0

I have this docker-compose file:

version: "2"

services: 
    test:
        image: python:3
        stdin_open: true
        tty: true
        container_name: test_c

If I just run docker-compose up it doesn't work

$ sudo docker-compose up 
Recreating test_c
Attaching to test_c
test_c  | Python 3.8.2 (default, Feb 26 2020, 14:58:38) 
test_c  | [GCC 8.3.0] on linux
test_c  | Type "help", "copyright", "credits" or "license" for more information.
^CGracefully stopping... (press Ctrl+C again to force)
Stopping test_c ... 
Killing test_c ... done

I can work around it by doing:

$ sudo docker-compose up -d
$ sudo docker attach test_c
>>>

But I want to know why doesn't just work with docker-compose up.

Whack
  • 133
  • 1
  • 6

2 Answers2

3

docker-compose was built as orchestration tool for long-running services. Therefor docker-compose up is not intended to be used for interactive services and does not allocate a tty or attach stdin to them by default.

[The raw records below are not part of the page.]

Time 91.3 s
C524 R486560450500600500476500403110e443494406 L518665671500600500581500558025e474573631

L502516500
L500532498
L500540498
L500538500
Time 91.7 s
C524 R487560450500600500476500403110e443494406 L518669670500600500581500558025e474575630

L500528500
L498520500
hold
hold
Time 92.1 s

To run a service interactively use docker-compose run e.g.

docker-compose run test

which will by default allocate a tty and attach to stdin of that service, so you don't need stdin_open and tty in docker-compose.yml.

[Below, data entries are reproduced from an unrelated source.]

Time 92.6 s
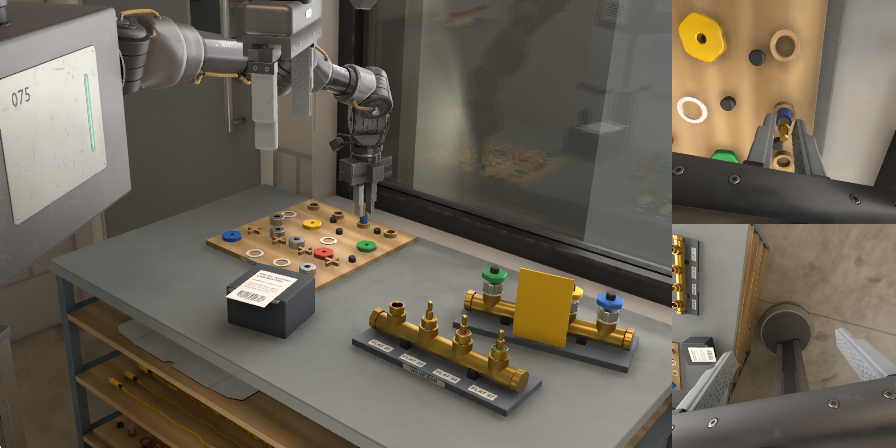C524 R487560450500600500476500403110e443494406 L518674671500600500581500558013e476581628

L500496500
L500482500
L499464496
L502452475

If you want to run your service in the background but it requires interactive input to start up I'd suggest to rework that service if possible to be able to start non-interactively.

acran
  • 7,070
  • 1
  • 18
  • 35
2

What is happening here is that you are spawning an instance of Python and then not providing the command any arguments. Docker containers are essentially abstractions around filesystems and resources for single processes from the kernel of the Host OS.

So, in this case, the image you are calling just simply gets created and then calls Python. What happens if you call Python in your shell on your computer? It dumps you into an interactive shell that you can then submit commands to.

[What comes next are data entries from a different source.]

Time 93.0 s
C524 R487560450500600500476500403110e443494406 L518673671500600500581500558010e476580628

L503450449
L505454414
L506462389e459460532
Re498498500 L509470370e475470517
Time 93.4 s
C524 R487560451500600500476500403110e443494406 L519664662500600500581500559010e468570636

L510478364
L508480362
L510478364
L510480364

Well, that doesn't make much sense. Why call a command that just spins up a shell in a namespaced environment that can't communicate with anything else? The real way to use Docker would be to pass arguments to that container image. So that when Docker starts up the Python process, it can pass it an argument to do something. For example, run an application that was volume mounted in or copied in via the Dockerfile.

So how do we do that? Well, we can provide your docker-compose file with some Arguments through the Args field!

But, to me, it looks like you're just playing around here. So you likely don't have a project to pass to Python with the args field. Or to back into a new Docker Image. What you're likely trying to do is to get into the shell of Python.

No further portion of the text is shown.